Wir sind nur Laien, weil wir so viele Dinge machen. Wir arbeiten dafür mit allen namhaften Experten des Landes zusammen. Mit Evelyn Bach haben wir das kleine Glashaus gemacht, mit Zitruspflanzenexperte Heimo Karner von der Orangerie Schönbrunn das große. Wolfgang Palme von der City Farm Wien hat uns beraten. Siegfried Tatschl mit seinen 555 essbaren Wildpflanzen, hat die Obststräucher gepflanzt. Davon kennen wir selber nur zwei Drittel, bei Rest haben wir noch keine Ahnung, was das Ding überhaupt kann. Wie wir es verarbeiten können. Das ist ein Prozess, der erst losgeht.

Treibt Neugier euch an?

Birgit Reitbauer: Ja. Die Küche ist in ständiger Veränderung. Immer im Aufbruch. Immer am Kreieren. Wir schaffen 120 neue Gerichte im Jahr.
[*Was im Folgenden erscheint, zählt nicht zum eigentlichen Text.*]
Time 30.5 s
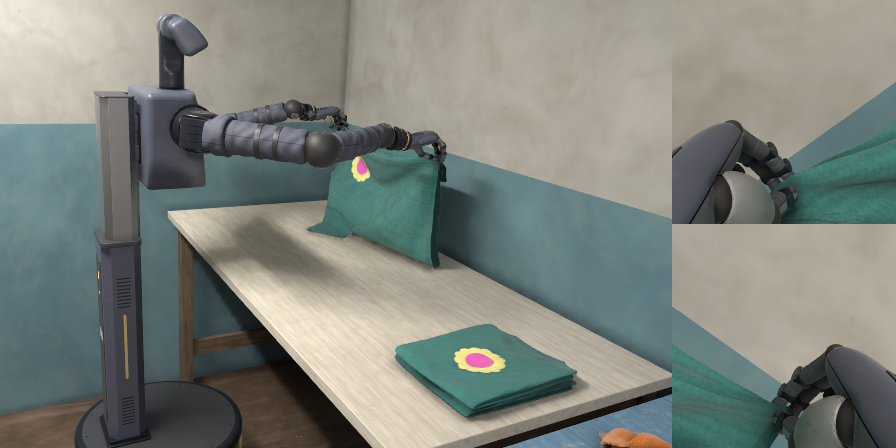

Heinz Reitbauer: Wenn wir nichts verändern, bleibt nur die Arbeit über. Und es ist viel Arbeit für alle. Am schlimmsten ist, du bist am Abend müde und erkennst, dass sich nichts bewegt hat. Auch unsere Mitarbeiter wollen sich weiterentwickeln und nicht nur arbeiten.

 

Wo inspiriert ihr euch?

In der Ruhe. Wir arbeiten sieben Tage die Woche. Wir sind nur mehr unterwegs, um zu genießen und Kraft zu schöpfen. Wir schauen uns wirklich nichts mehr an. Alles, was wir kochen oder tun, holen wir aus uns selbst.